O Regresso é obra de arte para diferentes gostos

O Regresso levou três Oscars, entre eles, diretor e ator

Avaliação do Editor

9.0
Avaliação 9.0

O crítico Marcelo Leme comenta sobre o filme O Regresso, que levou os Oscars de Melhor Diretor (Alejandro González Iñárritu, Melhor Ator (Leonardo DiCaprio) e Melhor Fotografia (Emmanuel Lubezki).

Ao final da sessão de O Regresso, duas ou três cenas ficarão guardadas na memória. A fotografia, aqui, tem a função de destacar a natureza e sua selvageria. As cenas marcantes, então, se baseiam nas captações do fotógrafo, em suas percepções do mundo em volta. Alejandro González Iñárritu, o diretor vencedor do Oscar 2016 por este filme, explora a arte de seus quadros e se aprofunda em longos planos, destacando seu protagonista frente a uma avalanche de tragédias.

No meio selvagem, entre homens e animais ferozes, os mais fortes sobrevivem. É a seleção natural. Mas, aqui, algo vai muito além: a motivação para se manter vivo; ou melhor, não se trata exatamente de se manter vivo, mas de ter a oportunidade de se vingar, ainda que isso custe a própria vida.

Leonardo DiCaprio levou o Oscar pelo papel
Leonardo DiCaprio levou o Oscar pelo papel

A contextualização é basicamente essa: Hugh Glass (Leonardo DiCaprio) e seu filho são os únicos sobreviventes de uma tribo. Ambos trabalham para um grupo de caçadores de pele. Em uma de suas buscas, enfrentam nativos americanos que os ataca impiedosamente. Nessa cena, um longuíssimo plano. Um exibicionismo estético? Que seja. O fato é que é extraordinário. Poucos sobreviventes lutam para se salvar em meio a um inverno brutal, em 1823. Sacrifícios são feitos em benefício da sobrevivência. Mas há que custo são feitos? É uma discussão que o roteiro abre, mas não se aprofunda por opção. Felizmente.

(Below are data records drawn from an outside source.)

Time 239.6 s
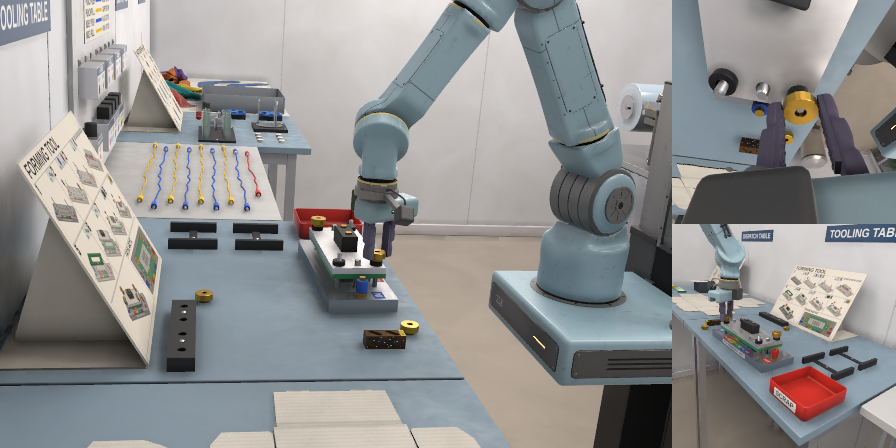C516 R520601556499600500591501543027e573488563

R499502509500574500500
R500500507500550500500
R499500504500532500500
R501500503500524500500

Em determinada cena, uma que não demora a acontecer, um urso aparece e avança cruelmente sobre Hugh. Uma longa cena, difícil de ser apreciada. Violenta. Brutal. Outro plano sequência. É para ficar na memória. O resultado são ferimentos gravíssimos. Fisicamente Hugh Glass parecia estar morto. Em momentos seguintes, quando o roteiro já havia apresentado todos seus personagens e explorado características e funções, outra coisa acontece.

E após outra. E outra. É um filme em que o caos prevalece em sequencias instantes e a beleza rumina por entender que aquilo é parte de uma natureza implacável, como leões e hienas disputando alguma carcaça. Em meio a oponência ratificada, dois grandes atores se sobressaem. Leonardo DiCaprio e Tom Hardy.

Leonardo DiCaprio não vive um de seus melhores papeis, mas atua com competência habitual, o que foi suficiente para lhe render o tão esperado Oscar de Melhor Ator. Já Tom Hardy me chama muito mais atenção. Juntos criam grandes momentos. E o que mais importa é o quanto eles conseguem trazer veracidade aos fatos que para nós é distante e fabulesco. Nesse sentido, ambos são funções para um filme que não frisa os personagens, mas o contexto o qual vivem. É por isso que a atmosfera sempre pesada é insistentemente trabalhada.

O Regresso levou o Oscar de Melhor Fotografia
O Regresso levou o Oscar de Melhor Fotografia

Iñarritu flerta com estereótipos a princípio, mas juntamente a fotografia de Emmanuel Lubezki (outro vencedor do Oscar 2016) e ao roteiro, abandona um possível maniqueísmo quando opõe os nativos e os caçadores de pele de maneira igual. Ambos são enquadrados e representados em tons idênticos numa coloração acinzentada; as personalidades não se diferem e ambos restringem-se a barbárie. Filmado com aproveitamento de luz natural, a cinematografia de O Regresso é um primor.

Só por isso já vale a espiada. Já o filme é longo e por vezes arrastado, mas inegavelmente belo. Tem a proposta de representar uma incrível jornada e a natureza que a cerca. Há nisso tudo um óbvio encantamento, justamente pelo fato da imagem dizer tanto, já que fascina. Em tese é um obra de arte para diferentes gostos, dando margem e motivos para diferentes formas de interpretação e compreensão.